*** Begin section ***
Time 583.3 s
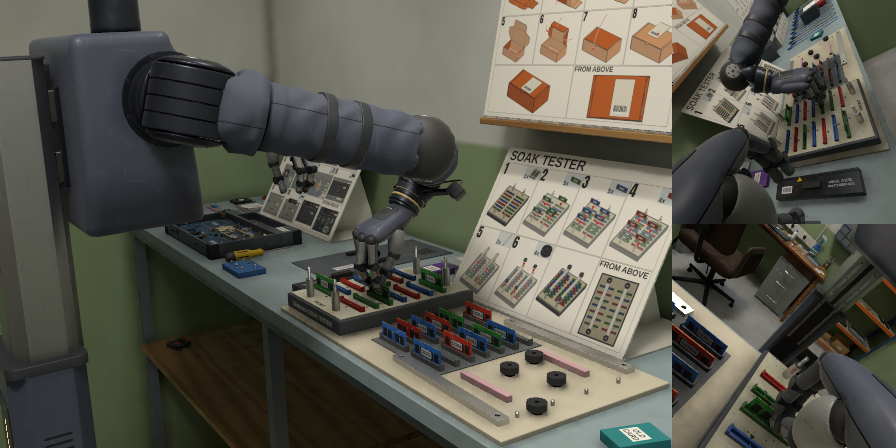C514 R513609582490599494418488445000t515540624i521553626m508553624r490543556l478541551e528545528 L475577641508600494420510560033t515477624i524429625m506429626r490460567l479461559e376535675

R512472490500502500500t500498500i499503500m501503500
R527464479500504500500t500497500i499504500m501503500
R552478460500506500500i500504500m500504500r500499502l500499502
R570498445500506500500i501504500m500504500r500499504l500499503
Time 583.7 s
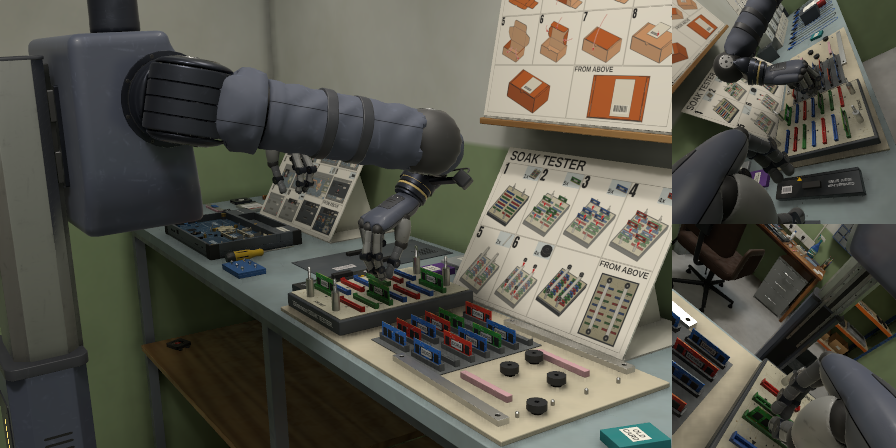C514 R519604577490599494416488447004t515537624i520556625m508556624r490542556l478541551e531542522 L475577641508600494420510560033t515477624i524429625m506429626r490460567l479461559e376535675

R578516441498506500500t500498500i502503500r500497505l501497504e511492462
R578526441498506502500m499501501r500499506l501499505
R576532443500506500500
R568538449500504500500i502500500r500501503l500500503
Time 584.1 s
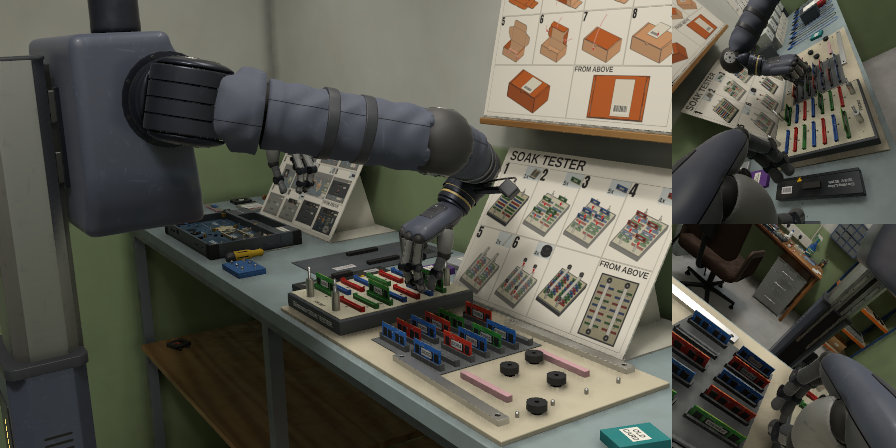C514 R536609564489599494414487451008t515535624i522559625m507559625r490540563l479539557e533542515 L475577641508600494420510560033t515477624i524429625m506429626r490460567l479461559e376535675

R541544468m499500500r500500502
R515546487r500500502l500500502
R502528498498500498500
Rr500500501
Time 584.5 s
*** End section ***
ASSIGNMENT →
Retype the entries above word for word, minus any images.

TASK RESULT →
Time 583.3 s
C514 R513609582490599494418488445000t515540624i521553626m508553624r490543556l478541551e528545528 L475577641508600494420510560033t515477624i524429625m506429626r490460567l479461559e376535675

R512472490500502500500t500498500i499503500m501503500
R527464479500504500500t500497500i499504500m501503500
R552478460500506500500i500504500m500504500r500499502l500499502
R570498445500506500500i501504500m500504500r500499504l500499503
Time 583.7 s
C514 R519604577490599494416488447004t515537624i520556625m508556624r490542556l478541551e531542522 L475577641508600494420510560033t515477624i524429625m506429626r490460567l479461559e376535675

R578516441498506500500t500498500i502503500r500497505l501497504e511492462
R578526441498506502500m499501501r500499506l501499505
R576532443500506500500
R568538449500504500500i502500500r500501503l500500503
Time 584.1 s
C514 R536609564489599494414487451008t515535624i522559625m507559625r490540563l479539557e533542515 L475577641508600494420510560033t515477624i524429625m506429626r490460567l479461559e376535675

R541544468m499500500r500500502
R515546487r500500502l500500502
R502528498498500498500
Rr500500501
Time 584.5 s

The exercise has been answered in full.